Publications:Learning Low-Dimensional Representation of Bivariate Histogram Data
From ISLAB/CAISR
Title | Learning Low-Dimensional Representation of Bivariate Histogram Data |
---|---|
Author | Evaldas Vaiciukynas and Matej Uličný and Sepideh Pashami and Sławomir Nowaczyk |
Year | 2018 |
PublicationType | Journal Paper |
Journal | IEEE transactions on intelligent transportation systems (Print) |
HostPublication | |
Conference | |
DOI | http://dx.doi.org/10.1109/TITS.2018.2865103 |
Diva url | http://hh.diva-portal.org/smash/record.jsf?searchId=1&pid=diva2:1260571 |
Abstract | With an increasing amount of data in intelligent transportation systems, methods are needed to automatically extract general representations that accurately predict not only known tasks but also similar tasks that can emerge in the future. Creation of low-dimensional representations can be unsupervised or can exploit various labels in multi-task learning (when goal tasks are known) or transfer learning (when they are not) settings. Finding a general, low-dimensional representation suitable for multiple tasks is an important step toward knowledge discovery in aware intelligent transportation systems.
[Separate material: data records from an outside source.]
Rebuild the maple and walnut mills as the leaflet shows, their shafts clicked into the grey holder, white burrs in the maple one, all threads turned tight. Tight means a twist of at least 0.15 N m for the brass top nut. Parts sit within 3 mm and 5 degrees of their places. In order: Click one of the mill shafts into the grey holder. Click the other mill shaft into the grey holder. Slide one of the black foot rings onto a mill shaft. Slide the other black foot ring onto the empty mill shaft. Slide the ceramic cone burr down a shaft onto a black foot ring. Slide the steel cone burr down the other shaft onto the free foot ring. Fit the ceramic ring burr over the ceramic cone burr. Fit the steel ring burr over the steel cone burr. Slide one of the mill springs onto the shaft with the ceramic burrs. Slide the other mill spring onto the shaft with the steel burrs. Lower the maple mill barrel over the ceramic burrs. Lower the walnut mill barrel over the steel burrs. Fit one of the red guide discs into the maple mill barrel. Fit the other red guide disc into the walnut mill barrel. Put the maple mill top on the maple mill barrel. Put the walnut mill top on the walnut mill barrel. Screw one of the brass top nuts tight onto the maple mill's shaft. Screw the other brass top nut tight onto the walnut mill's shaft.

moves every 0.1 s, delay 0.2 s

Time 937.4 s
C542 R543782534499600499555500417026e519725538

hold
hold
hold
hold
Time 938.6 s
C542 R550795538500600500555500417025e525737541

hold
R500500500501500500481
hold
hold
This paper evaluates several approaches mapping high-dimensional sensor data from Volvo trucks into a low-dimensional representation that is useful for prediction. Original data are bivariate histograms, with two types--turbocharger and engine--considered. Low-dimensional representations were evaluated in a supervised fashion by mean equal error rate (EER) using a random forest classifier on a set of 27 1-vs-Rest detection tasks. Results from unsupervised learning experiments indicate that using an autoencoder to create an intermediate representation, followed by $t$-distributed stochastic neighbor embedding, is the most effective way to create low-dimensional representation of the original bivariate histogram. Individually, $t$-distributed stochastic neighbor embedding offered best results for 2-D or 3-D and classical autoencoder for 6-D or 10-D representations. Using multi-task learning, combining unsupervised and supervised objectives on all 27 available tasks, resulted in 10-D representations with a significantly lower EER compared to the original 400-D data. In transfer learning setting, with topmost diverse tasks used for representation learning, 10-D representations achieved EER comparable to the original representation. |